A great number of deverbal nouns has several different subcategorisation frames which have to be expressed appropriately in DESCRIPTIONs. This is due to various syntactic realisations of a complement (syntactic alternations) in a given POSITION, similarly to deverbal constructions. Alternations also occur combined with facultative realisation; the latter being pertinent to noun complementation.

On the other hand, one and the same surface realisation (syntactic category) can be assigned different syntactic functions depending on the underlying logical structure, e.g. a genitive phrase (G) or a prepositional phrase (PP-af) in nominal constructions can function as the subject or object of the head noun, e.g. fremstilling (account, statement, presentation, etc.; production, manufacture, etc.). Even if both complements are omitted the sentence still remains well-formed, as in the following example

(Moderens) fremstilling (af begivenhederne) er ganske præcis.

(Lit.: The mother's presentation of the events is quite accurate.)

Moderens fremstilling er ganske præcis.

(Lit.: The mother's presentation is quite accurate.)

Begivenhedernes fremstilling er ganske præcis.

(Lit.: The events' presentation is quite accurate.)

Fremstillingen af moderen / af begivenhederne er ganske præcis.

(Lit.: The presentation of the mother / of the events is quite accurate.)

Fremstillingen er ganske præcis.

(Lit.: The presentation is quite accurate. Others: The account, statement,

exposition.../ production, manufacturing...)

These examples show the patterns of deverbal nouns having both a predicative noun and a function noun reading. In such cases the function reading, being always avalent, coincides with the predicative reading with the optional complements omitted. For details the reader is referred to [l ] and [10].

Needless to say that a polysemantic base verb, such as fremstille (produce, make, etc.; give an account of, state, picture, represent, etc.) gives rise to several further combinations, including idiomatic expressions like fremstille ngn. i retten (bring sby before the court, lit.: present sby in the court).

DESCRIPTIONs of a SynU are based on its various types of immediate syntactic contexts, i.e. CONSTRUCTIONs. The structural design of the PAROLE model allows for a certain degree of freedom in choosing encoding strategies, viz.

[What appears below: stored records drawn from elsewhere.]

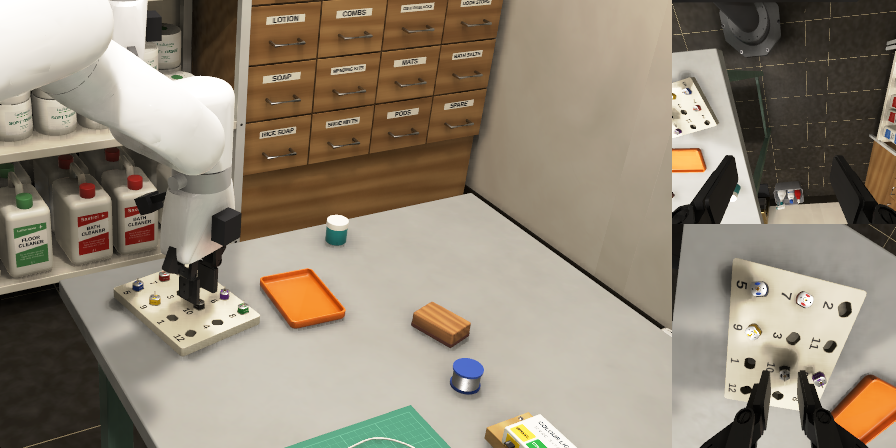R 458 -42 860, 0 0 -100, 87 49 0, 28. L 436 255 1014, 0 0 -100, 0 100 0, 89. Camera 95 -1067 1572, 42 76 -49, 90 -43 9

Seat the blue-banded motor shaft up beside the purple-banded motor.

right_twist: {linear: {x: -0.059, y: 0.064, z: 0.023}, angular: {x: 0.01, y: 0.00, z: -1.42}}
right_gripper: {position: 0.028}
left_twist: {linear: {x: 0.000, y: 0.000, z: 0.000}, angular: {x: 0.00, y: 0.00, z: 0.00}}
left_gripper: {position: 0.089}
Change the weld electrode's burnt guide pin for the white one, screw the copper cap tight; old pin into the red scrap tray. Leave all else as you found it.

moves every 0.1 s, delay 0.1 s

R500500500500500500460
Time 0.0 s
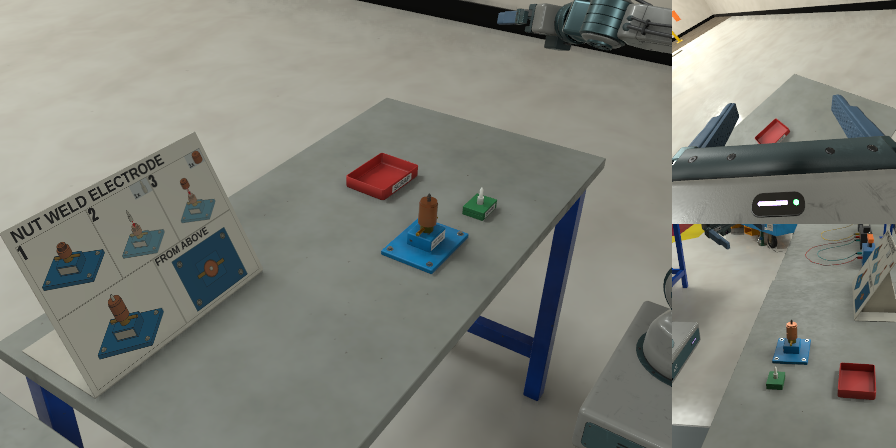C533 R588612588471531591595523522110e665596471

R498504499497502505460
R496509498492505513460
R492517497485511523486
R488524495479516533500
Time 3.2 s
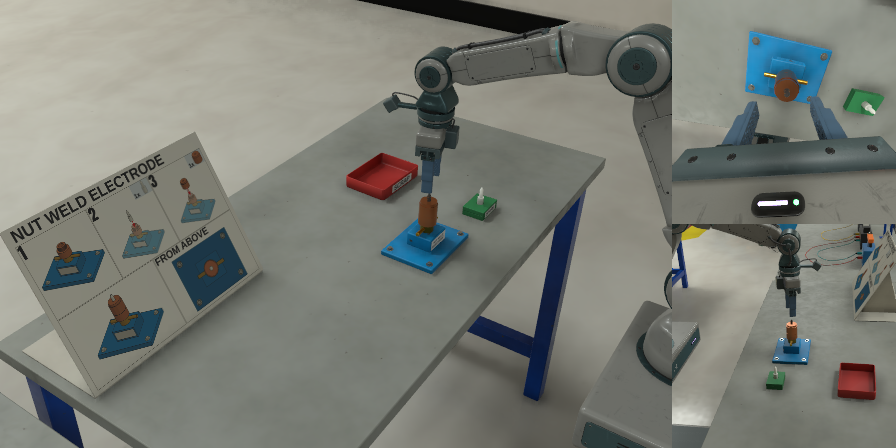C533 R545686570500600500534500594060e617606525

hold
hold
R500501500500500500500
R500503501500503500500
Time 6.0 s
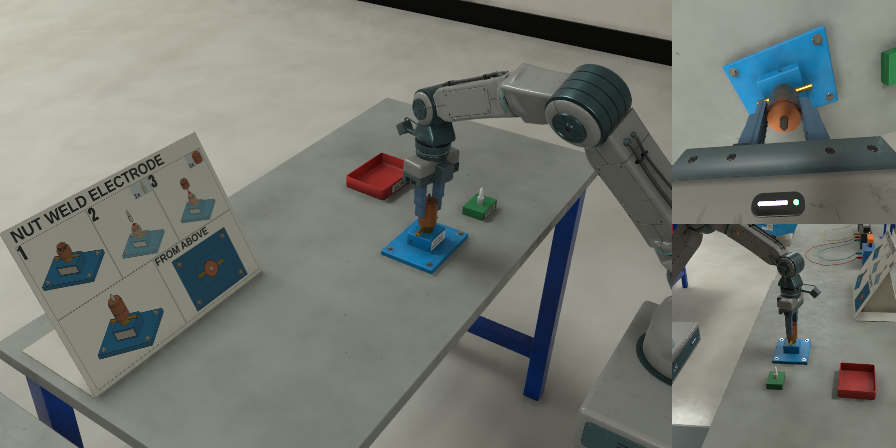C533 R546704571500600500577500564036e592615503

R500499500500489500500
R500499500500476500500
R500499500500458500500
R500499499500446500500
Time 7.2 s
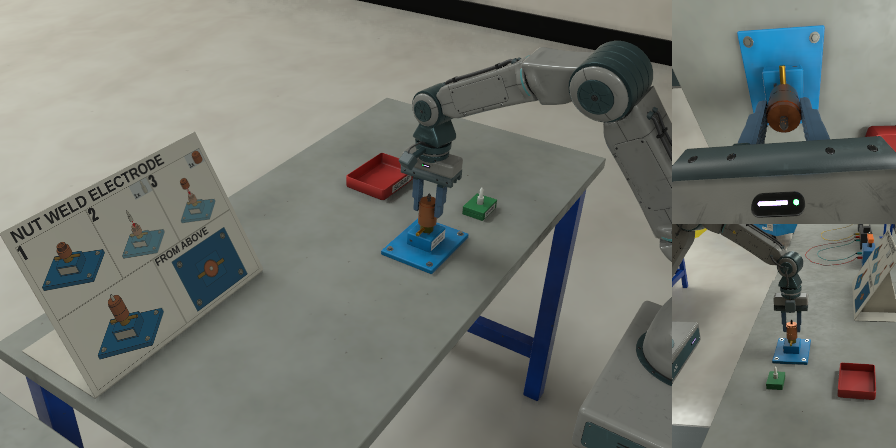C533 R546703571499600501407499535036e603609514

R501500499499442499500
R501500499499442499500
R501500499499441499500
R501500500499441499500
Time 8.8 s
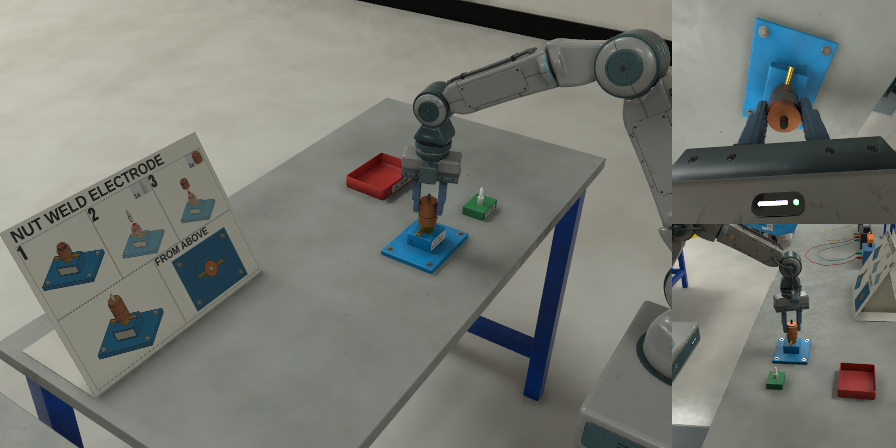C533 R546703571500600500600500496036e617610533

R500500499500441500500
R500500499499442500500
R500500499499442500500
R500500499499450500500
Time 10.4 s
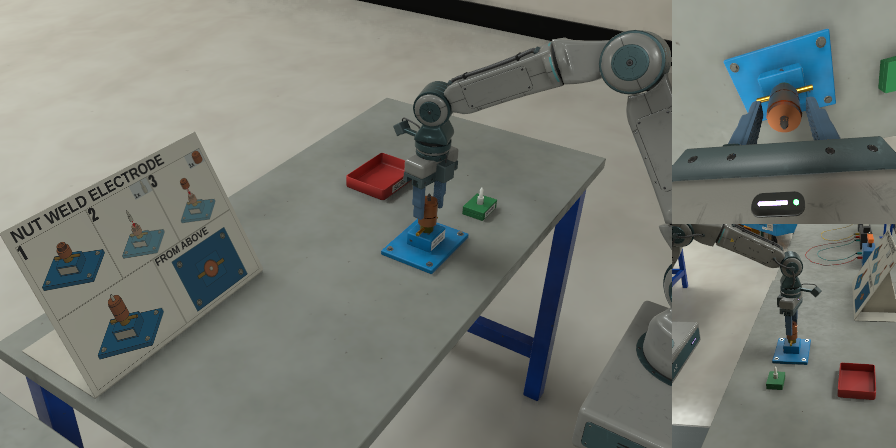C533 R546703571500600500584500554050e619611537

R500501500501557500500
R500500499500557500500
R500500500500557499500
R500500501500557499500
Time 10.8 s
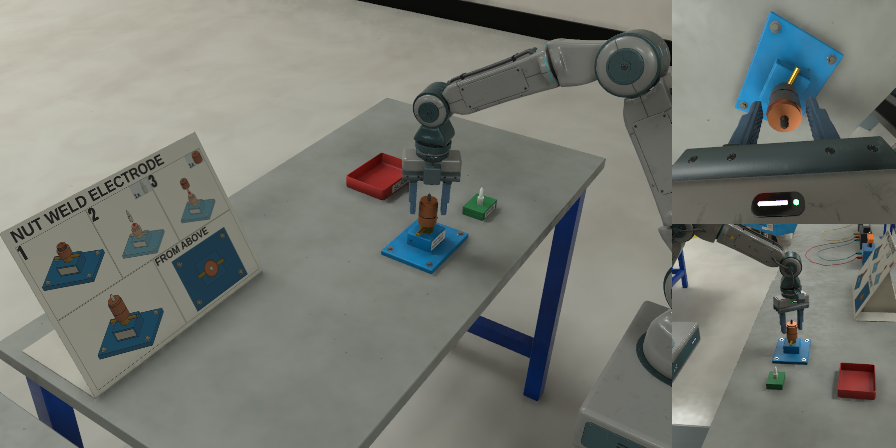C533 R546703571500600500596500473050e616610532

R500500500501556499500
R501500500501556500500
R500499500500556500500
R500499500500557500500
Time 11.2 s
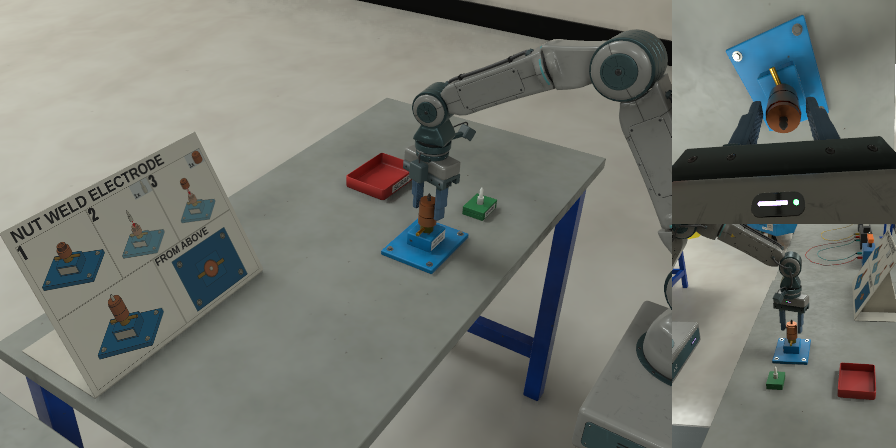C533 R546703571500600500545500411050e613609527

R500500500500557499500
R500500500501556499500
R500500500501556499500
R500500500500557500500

underspecifying by giving one single, simple DESCRIPTION in case of optional realisation of the complement(s) with marking of (all) the POSITION(s) as optional: appropriate solution e.g. for encoding predicative and function noun readings by means of one DESCRIPTION
specifying explicitly by giving individual DESCRIPTIONs for each combination of optionality, syntactic function and syntactic realisation of each POSITION: used in the case of syntactic alternation based on some differences in argument structure or in the case of conditioned obligatoriness
relating the individually given DESCRIPTIONs to each other: used in the case of simple syntactic alternations, e.g. reciprocal alternation
related DESCRIPTIONs can be organised compactly by linking multiple explicit DESCRIPTIONs within one FRAMESET: particularly useful when many SynUs share the same set of DESCRIPTIONs.
4 Corpus-supported work

The number of nouns to be encoded in the lexicon is 12,000 whereof approx. 7,000 are avalent (zerovalent) thus they share one single DESCRIPTION (Code=Dn0). The remainder shows a great diversity of subcatergorisation features also because of morphological and semantic dissimilarities in nouns. This gives rise to the elaboration of a great number of DESCRIPTIONS (currently more than sixty but this figure may change during the ongoing revision). Corpus investigations provided the necessary basis for this work; we have frequently consulted the corpus of the Dictionary of Contemporary Danish (DDO) that contains 40 M tokens. It is the largest general language electronic text collection in Denmark. In addition, dictionaries, reference books and re-use of lexical data supported the work.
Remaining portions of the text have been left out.